Zi Ji se quedó sin palabras. El Maestro Verdadero del Dolor del Dominio Sagrado dijo con dificultad: —Señor del Palacio Yun… ninguno de nosotros teme a la muerte… pero Xuanyuan Wentian es… un enemigo común… dejemos de lado las rencillas pasadas… al menos por ahora… luchemos juntos contra… Xuanyuan Wentian…
Siendo el primero entre los Doce Maestros Verdaderos del Dominio Sagrado, el poder arcano del Maestro Verdadero del Dolor solo era superado por Huangji Wuyu, pero sus palabras eran entrecortadas, lo que evidenciaba el inmenso sufrimiento que padecía bajo el veneno demoníaco. Si alguien tan poderoso como el Maestro Verdadero del Dolor estaba así, ni hablar de los demás.
—Hmph, ya que no temen a la muerte, entonces no tengo por qué gastar energías en meterme en sus asuntos. En cuanto a Xuanyuan Wentian —Yun Che entrecerró los ojos—, yo solo soy suficiente.
—Mmm… —los labios del Maestro Verdadero del Dolor temblaron, y no pudo decir nada más.
—Je, je, je, je —Xuanyuan Wentian, inesperadamente, no soltó una gran carcajada, sino una risa grave—: Yun Che, cada vez aprecio más tu carácter, qué arrogante. Lástima, en este mundo ya no hay nadie con derecho a ser arrogante frente a mí.
Extendió su mano ennegrecida, con la palma frente a Yun Che: —Seguro que no puedes imaginar el nivel de poder que he alcanzado.
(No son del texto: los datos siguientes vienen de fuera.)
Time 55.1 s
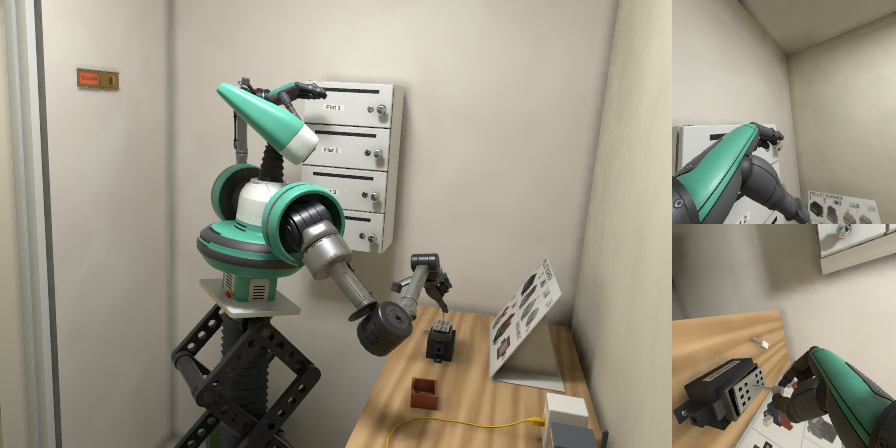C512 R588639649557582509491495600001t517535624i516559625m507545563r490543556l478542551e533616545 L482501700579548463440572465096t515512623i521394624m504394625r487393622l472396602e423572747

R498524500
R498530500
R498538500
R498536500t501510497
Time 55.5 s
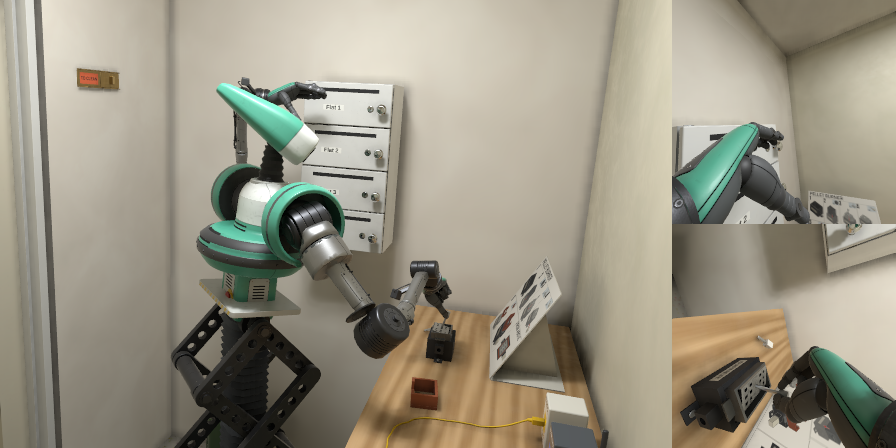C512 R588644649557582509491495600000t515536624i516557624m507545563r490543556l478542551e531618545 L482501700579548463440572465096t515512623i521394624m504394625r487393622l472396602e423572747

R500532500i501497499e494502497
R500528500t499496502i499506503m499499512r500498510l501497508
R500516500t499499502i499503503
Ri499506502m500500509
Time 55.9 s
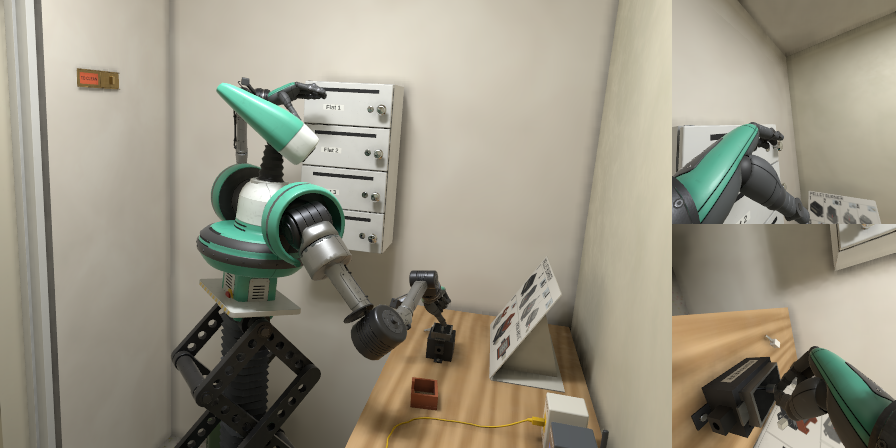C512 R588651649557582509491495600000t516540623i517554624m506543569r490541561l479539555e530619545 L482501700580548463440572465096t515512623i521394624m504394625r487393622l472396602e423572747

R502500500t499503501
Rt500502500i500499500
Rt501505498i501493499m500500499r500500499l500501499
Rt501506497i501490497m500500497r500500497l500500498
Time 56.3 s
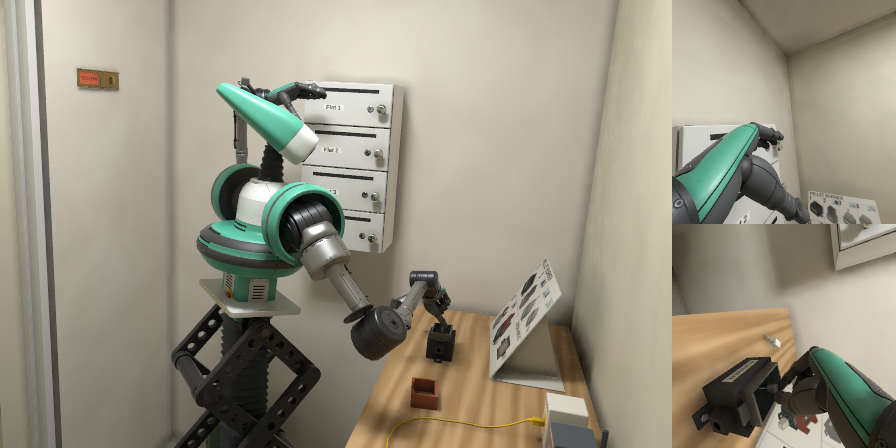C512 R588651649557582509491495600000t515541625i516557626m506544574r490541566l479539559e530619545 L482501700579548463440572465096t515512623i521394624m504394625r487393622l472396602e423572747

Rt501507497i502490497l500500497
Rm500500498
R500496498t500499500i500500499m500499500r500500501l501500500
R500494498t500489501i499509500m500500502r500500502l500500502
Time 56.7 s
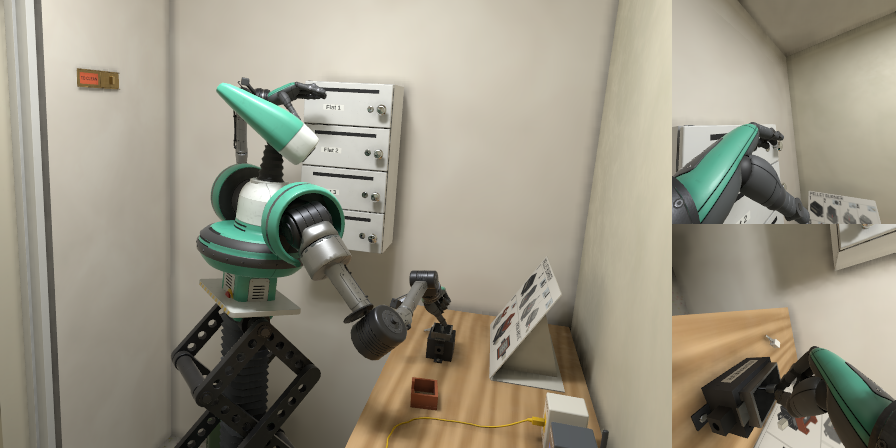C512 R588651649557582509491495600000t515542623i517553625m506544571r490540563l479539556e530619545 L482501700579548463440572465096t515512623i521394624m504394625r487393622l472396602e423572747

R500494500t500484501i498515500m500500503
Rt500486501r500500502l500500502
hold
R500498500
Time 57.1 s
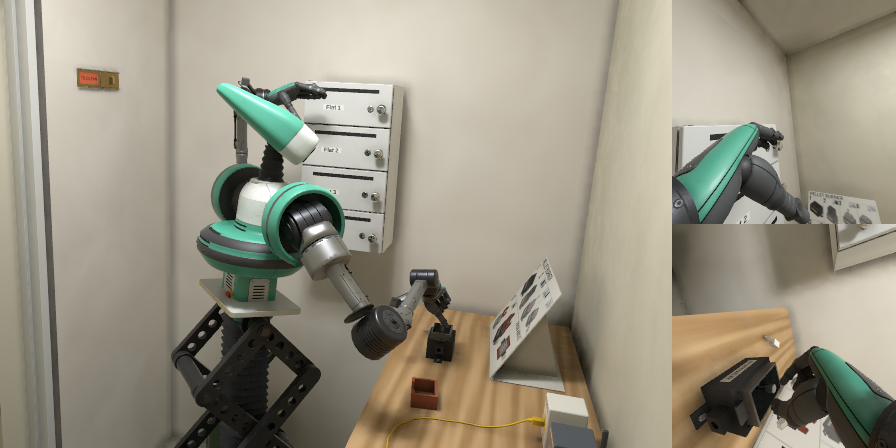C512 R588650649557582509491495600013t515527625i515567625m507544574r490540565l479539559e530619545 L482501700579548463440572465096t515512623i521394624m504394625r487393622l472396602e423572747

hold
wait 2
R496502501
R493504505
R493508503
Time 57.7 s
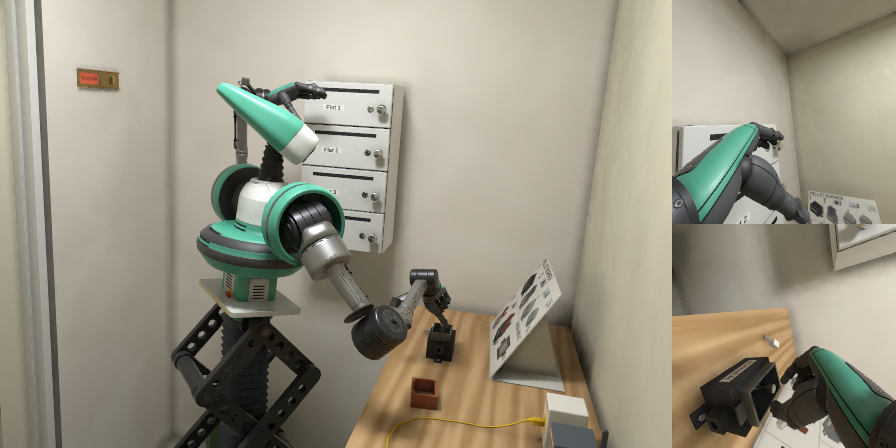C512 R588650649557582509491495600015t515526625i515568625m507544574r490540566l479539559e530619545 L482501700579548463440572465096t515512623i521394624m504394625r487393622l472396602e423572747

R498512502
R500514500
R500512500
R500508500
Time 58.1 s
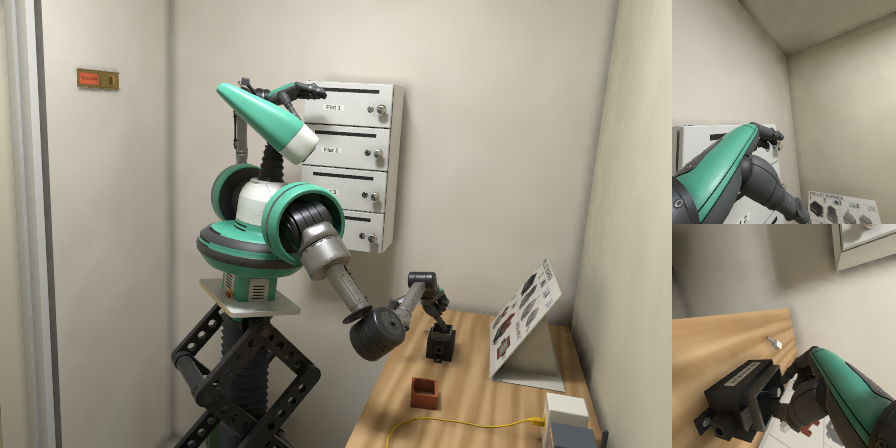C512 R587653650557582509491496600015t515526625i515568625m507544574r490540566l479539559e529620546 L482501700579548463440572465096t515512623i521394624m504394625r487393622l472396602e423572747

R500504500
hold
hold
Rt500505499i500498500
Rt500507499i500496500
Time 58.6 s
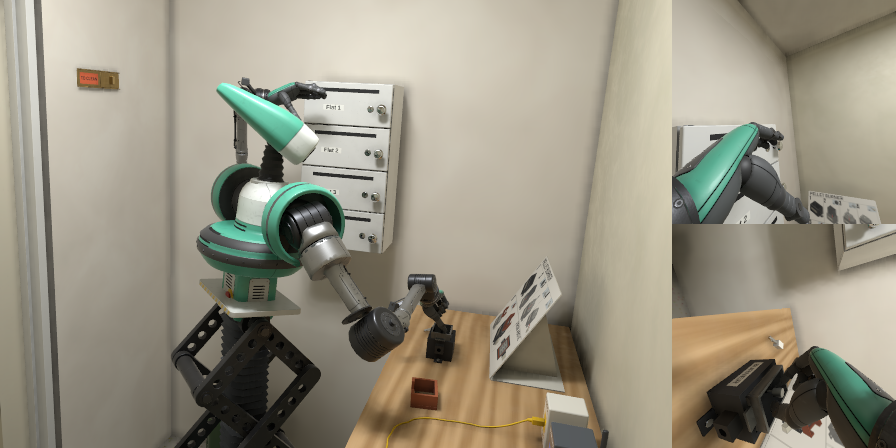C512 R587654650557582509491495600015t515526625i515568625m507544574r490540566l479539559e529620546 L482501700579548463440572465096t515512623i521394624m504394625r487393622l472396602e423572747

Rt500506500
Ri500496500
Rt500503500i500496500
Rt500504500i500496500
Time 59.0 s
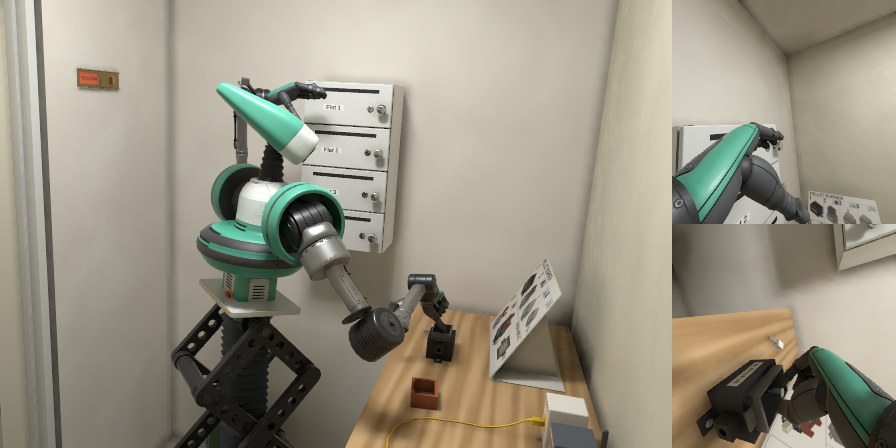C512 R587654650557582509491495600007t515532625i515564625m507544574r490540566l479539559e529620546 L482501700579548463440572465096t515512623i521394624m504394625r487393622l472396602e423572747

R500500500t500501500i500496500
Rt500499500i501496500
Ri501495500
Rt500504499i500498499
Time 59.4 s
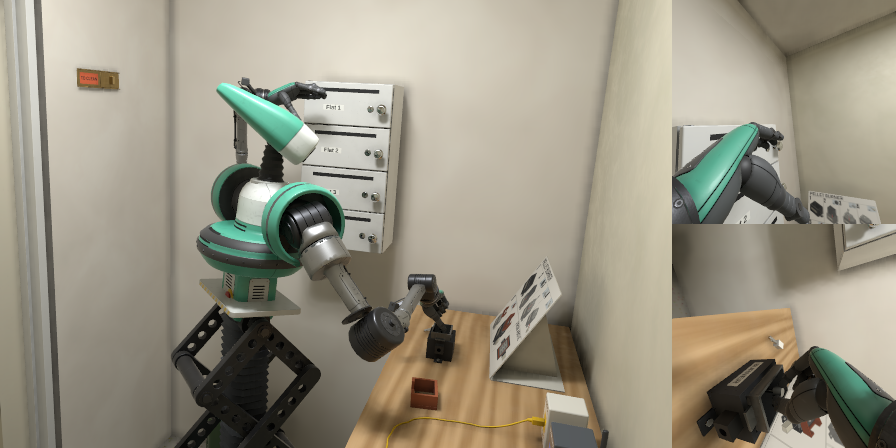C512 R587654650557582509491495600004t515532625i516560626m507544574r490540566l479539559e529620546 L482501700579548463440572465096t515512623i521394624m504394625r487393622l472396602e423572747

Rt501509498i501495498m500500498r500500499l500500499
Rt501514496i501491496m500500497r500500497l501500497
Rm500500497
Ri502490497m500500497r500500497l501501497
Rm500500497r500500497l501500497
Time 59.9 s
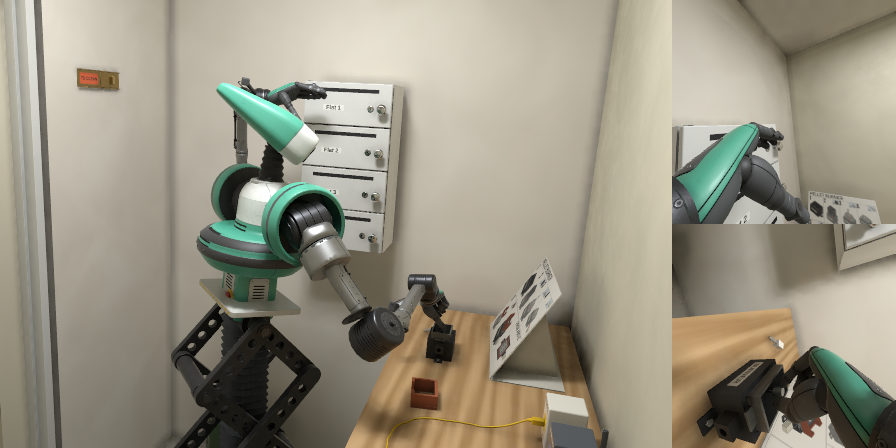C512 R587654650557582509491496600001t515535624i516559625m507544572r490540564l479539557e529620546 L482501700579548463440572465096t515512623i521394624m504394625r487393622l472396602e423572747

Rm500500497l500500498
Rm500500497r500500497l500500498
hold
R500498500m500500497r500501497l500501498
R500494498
—Mutuo, mutuo —sonrió ligeramente Yun Che.
—Francamente, mi poder actual es tan fuerte que incluso yo mismo lo temo. Tú, en solo un mes, has vuelto a cruzar un gran reino arcano, lo que realmente me sorprende. Pero lástima… aunque tu poder arcano se multiplique por diez, jamás podrás ser mi oponente.
—Ji, ji, ji, ji —rió Yun Che en voz baja—: Todos los que han muerto a manos mías pensaban lo mismo justo antes de morir.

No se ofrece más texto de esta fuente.